Linkerd's own production readiness is, as we've written before, a practice rather than a switch. The same is true of operational visibility: the tool only matters if you set it up with some care. A short checklist for the first few weeks:

  • Pick a cluster naming convention before you install the first agent. Something like env-region-purpose (prod-eu-west-1-payments) is a fine default. The name persists everywhere in Buoyant Cloud, and renaming after the fact is more friction than it sounds.
  • Deploy the agent to every cluster, including dev and staging. You won't catch a dev-versus-prod config drift if you only watch prod. Full-estate visibility costs almost nothing; the agent is small.
  • Wire alerts on day one. Even if it's just a single Slack channel. Day-one integration is cheaper than retrofitting alerting onto a system that's already in production.
  • Exclude the noisy workloads. Use workload exclusion to keep the dashboard signal-to-noise honest. Cron jobs that flap, batch workloads that crash on purpose, dev experiments—quiet them down so the real signals stand out.
  • Keep the agent current. A helm upgrade against the latest chart version. Schedule it on the same cadence as your BEL upgrades so it doesn't drift.
  • Verify image signatures on the agent. Supply-chain hygiene applies to your observability tools too. The 2.19 release pipeline added end-to-end signing for a reason; use it!
  • Use "Send Diagnostics" before opening a support ticket. It's a button in the dashboard that bundles the right data for Buoyant support to look at. It saves a round trip.

Common stumbles: Common agent connectivity and data stale issues

A few things that catch teams out:

  • Agent can't connect. Almost always an egress rule or a network policy blocking outbound HTTPS. Check the agent pod logs first.
  • Cluster name mismatch. If you renamed the cluster after registration, you'll see two entries or stale data. Avoid renames if you can
  • Stale data. The agent pod is probably crashlooping. kubectl get pods -n linkerd-buoyant and check.
  • Missing metrics for a workload. Workloads without a Linkerd sidecar don't generate proxy metrics. Confirm injection.
  • Certificate issues. Check the buoyant-cloud-org-credentials secret in the linkerd-buoyant namespace.

Production visibility: Translating Linkerd's golden metrics into actionable insights

Production readiness is a practice. So is visibility. Installing Buoyant Cloud doesn't make your mesh healthier by itself. What it does is take the signals your mesh has been producing all along and turn them into something you can act on before something escalates.

The fastest way to feel the difference is to deploy the agent into a single dev cluster, walk through the dashboard for ten minutes, and notice how many of the things you've been tracking by hand are already on a screen waiting for you. Your mesh has been telling you things. This is what it sounds like when you actually listen.

FAQ

Why should I use Buoyant Cloud in a Linkerd multi-cluster deployment?

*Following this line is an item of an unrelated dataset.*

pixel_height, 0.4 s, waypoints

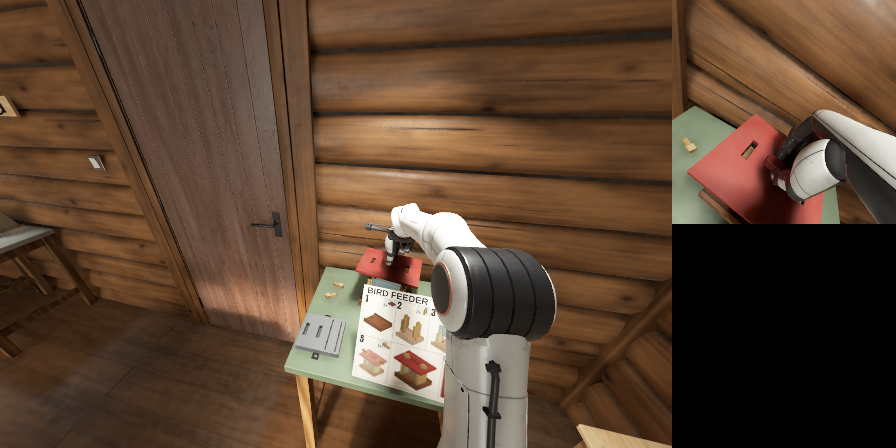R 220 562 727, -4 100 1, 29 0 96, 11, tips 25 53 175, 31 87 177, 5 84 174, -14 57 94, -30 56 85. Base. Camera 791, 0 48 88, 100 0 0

Buoyant Cloud is a SaaS aggregation layer that collects mesh telemetry from multiple clusters running Buoyant Enterprise for Linkerd (BEL) and stitches it into a single, comprehensive operational view.

What specific data does the Buoyant Cloud agent never collect to ensure application privacy?

The agent never collects application traffic contents (request/response bodies, headers), private keys, or application payloads of any kind, ensuring secure data-handling.

How does Buoyant Cloud proactively help identify problems before they escalate into incidents?

It runs continuous diagnostics, surfacing critical events like version incompatibilities, certificate expiration warnings, and configuration drift in the Events feed, providing lead time to act.

How does the Buoyant Cloud agent securely transmit mesh data without requiring an inbound connection to the cluster?

The agent is push-only, opening a secure outbound HTTPS connection to Buoyant Cloud's endpoints on port 443; the platform never connects back into your cluster.